Langsung ke konten utama

kisah abu nawas tentang air ajaib

     


Abu Nawas adalah seorang tokoh legendaris dalam cerita-cerita rakyat Timur Tengah, terutama dalam tradisi sastra Arab. 

    Ia dikenal sebagai seorang yang cerdas, licik, dan seringkali menggunakan humor untuk menyampaikan hikmah atau menghibur. 

    Berikut adalah salah satu cerita tentang Abu Nawas:

Suatu hari, 

    Harun Al-Rashid, khalifah besar di Baghdad, mengundang Abu Nawas untuk menghadiri jamuan makan istana. 

    Abu Nawas dengan ceria datang ke istana, namun tampaknya ia terlihat agak berbeda dari biasanya.

    Khalifah bertanya, "Abu Nawas, mengapa kau terlihat begitu berbeda hari ini? Apakah  ada sesuatu yang tidak beres?"

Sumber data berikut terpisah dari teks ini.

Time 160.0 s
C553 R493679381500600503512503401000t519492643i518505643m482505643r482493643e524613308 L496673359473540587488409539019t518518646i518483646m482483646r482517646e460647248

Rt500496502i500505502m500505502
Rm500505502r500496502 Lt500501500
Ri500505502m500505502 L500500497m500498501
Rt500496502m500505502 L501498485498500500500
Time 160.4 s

  Abu Nawas tersenyum dan menjawab, "Wahai Khalifah yang mulia, saya baru saja mengalami pengalaman yang luar biasa! Saya telah menemukan air ajaib yang bisa membuat saya lebih muda!"

     Khalifah tertarik, "Air ajaib? Dimana kau menemukannya?"

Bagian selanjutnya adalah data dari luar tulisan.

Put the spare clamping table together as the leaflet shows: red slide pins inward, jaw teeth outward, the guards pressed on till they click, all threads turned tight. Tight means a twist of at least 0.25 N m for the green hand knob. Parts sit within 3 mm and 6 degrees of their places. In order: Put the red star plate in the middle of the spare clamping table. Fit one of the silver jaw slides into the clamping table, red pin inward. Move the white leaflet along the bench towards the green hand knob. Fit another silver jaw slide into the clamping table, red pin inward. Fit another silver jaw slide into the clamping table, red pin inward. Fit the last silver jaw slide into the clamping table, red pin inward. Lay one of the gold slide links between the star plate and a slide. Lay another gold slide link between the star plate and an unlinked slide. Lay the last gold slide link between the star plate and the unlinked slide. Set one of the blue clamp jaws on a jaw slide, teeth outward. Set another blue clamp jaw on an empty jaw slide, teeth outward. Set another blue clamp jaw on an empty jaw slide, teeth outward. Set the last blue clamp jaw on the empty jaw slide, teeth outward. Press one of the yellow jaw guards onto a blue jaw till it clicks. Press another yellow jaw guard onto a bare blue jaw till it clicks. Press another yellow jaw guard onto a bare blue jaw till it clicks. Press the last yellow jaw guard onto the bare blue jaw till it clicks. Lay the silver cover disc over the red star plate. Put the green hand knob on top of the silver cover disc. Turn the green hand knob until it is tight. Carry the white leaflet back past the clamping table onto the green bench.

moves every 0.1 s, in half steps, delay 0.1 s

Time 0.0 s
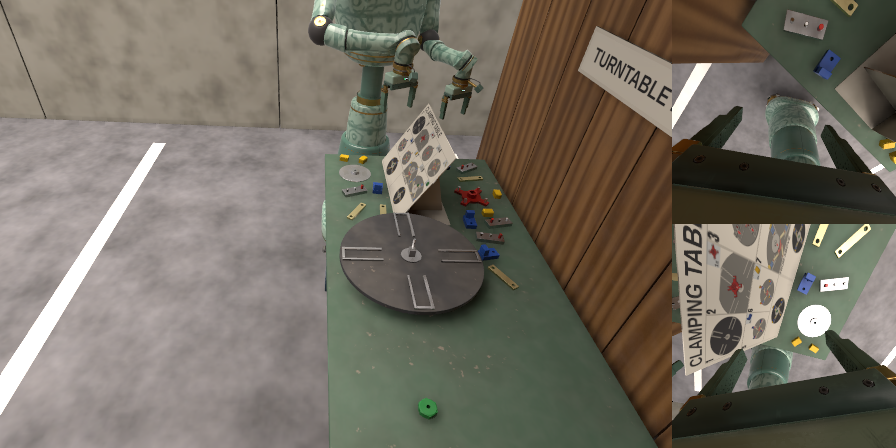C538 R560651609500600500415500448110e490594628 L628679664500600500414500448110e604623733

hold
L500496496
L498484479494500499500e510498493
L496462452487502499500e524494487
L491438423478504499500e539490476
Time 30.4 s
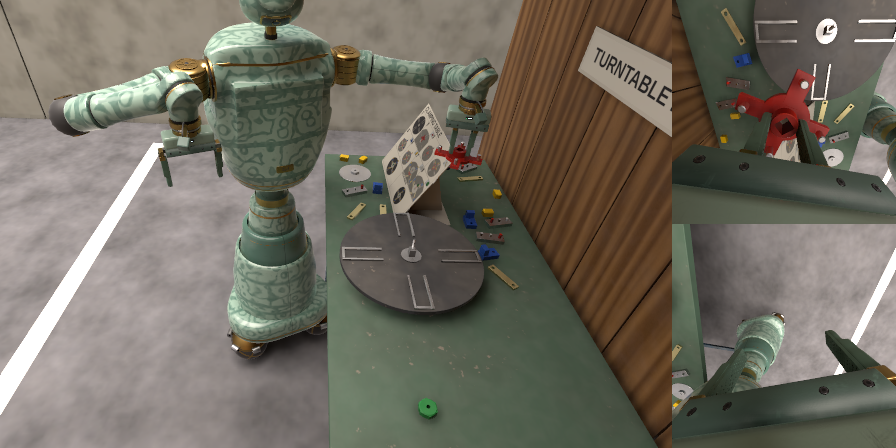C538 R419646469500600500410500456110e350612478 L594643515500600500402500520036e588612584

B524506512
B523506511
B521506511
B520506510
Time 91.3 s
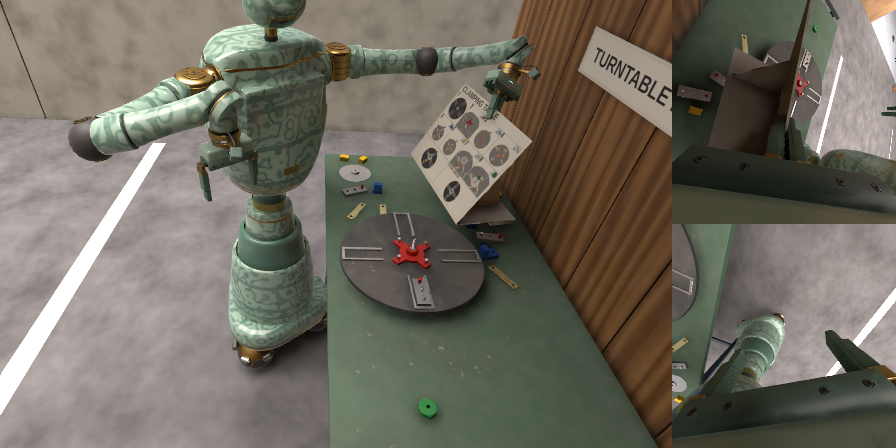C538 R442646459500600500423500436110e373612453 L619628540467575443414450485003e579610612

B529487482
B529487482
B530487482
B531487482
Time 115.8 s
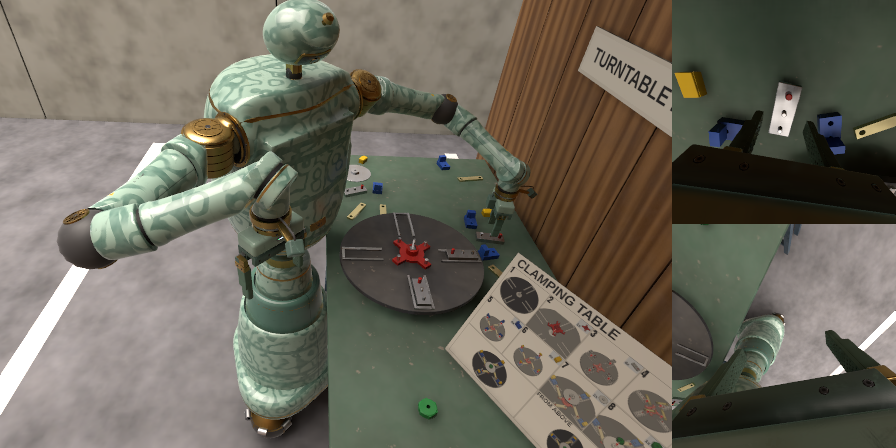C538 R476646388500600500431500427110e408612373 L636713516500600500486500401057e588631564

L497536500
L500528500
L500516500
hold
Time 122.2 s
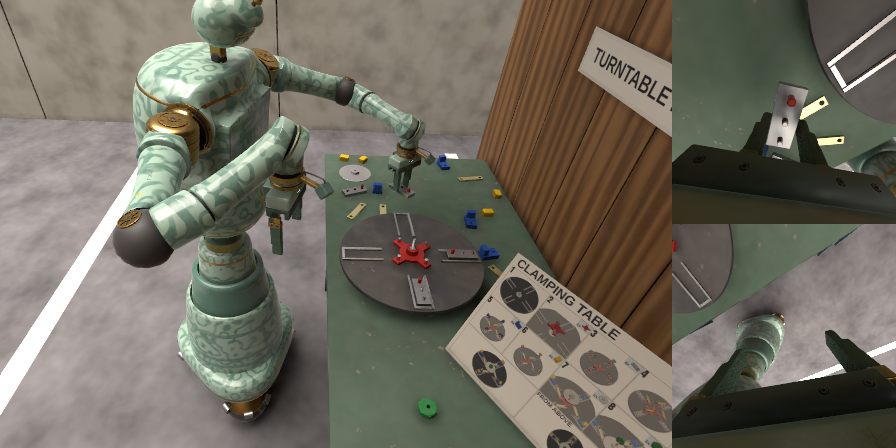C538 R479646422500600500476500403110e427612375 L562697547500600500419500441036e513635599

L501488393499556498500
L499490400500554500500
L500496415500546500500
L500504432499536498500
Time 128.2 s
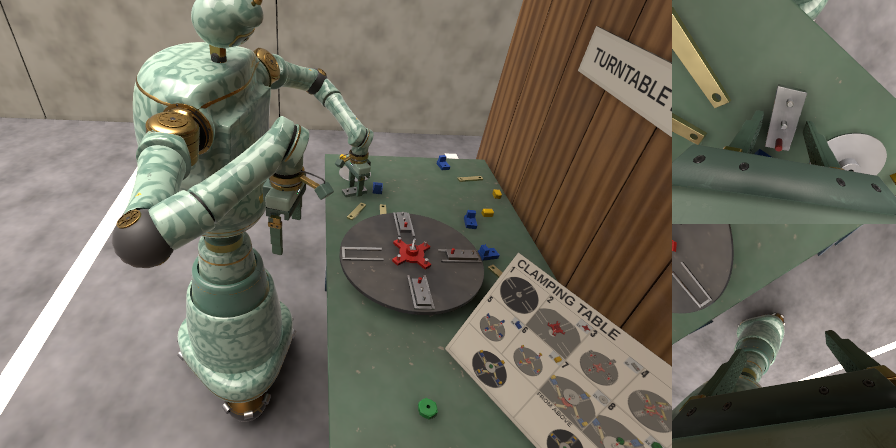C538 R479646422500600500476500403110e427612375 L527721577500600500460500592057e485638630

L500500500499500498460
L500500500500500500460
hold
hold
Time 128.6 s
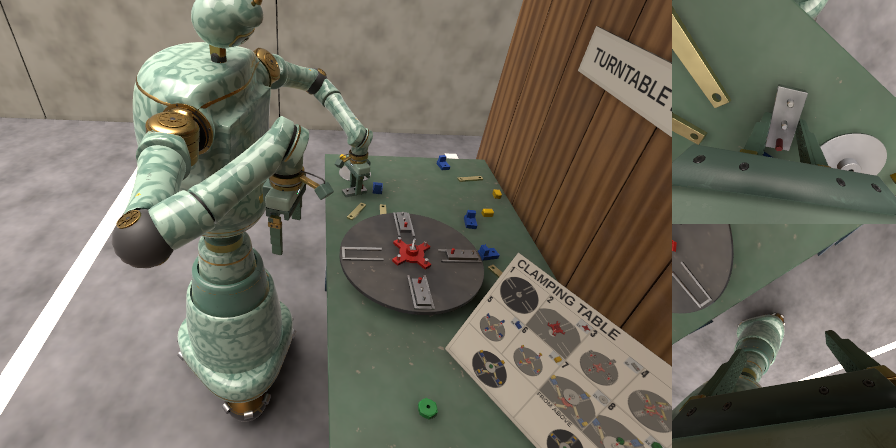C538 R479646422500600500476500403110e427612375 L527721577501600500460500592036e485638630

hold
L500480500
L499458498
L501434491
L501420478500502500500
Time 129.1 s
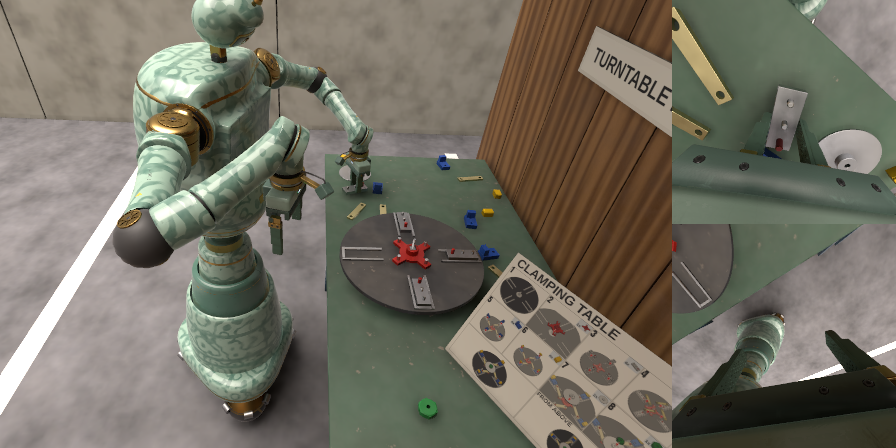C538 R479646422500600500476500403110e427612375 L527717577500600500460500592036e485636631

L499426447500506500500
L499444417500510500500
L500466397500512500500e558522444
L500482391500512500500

   Abu Nawas menjawab, "Saya menemukannya di sungai yang jauh di utara Baghdad. Sungai itu disebut 'Sungai Air Ajaib.' Cukup dengan mencuci wajah dengan air sungai itu, seseorang akan kembali muda dan sehat!"

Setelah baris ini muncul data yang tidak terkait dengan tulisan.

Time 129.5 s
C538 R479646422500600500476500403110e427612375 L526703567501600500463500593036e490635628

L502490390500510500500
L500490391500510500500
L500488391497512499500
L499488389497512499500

    Khalifah segera tertarik dan memerintahkan agar segera dibawa air dari sungai tersebut. Namun, begitu air sungai itu sampai, Abu Nawas dengan cerdik mengambil airnya dan minum sendiri. Kemudian, ia bersiap-siap untuk pergi.

   Khalifah yang penasaran bertanya, "Tunggu sebentar, mengapa kau tidak mencuci wajahmu dengan air itu?"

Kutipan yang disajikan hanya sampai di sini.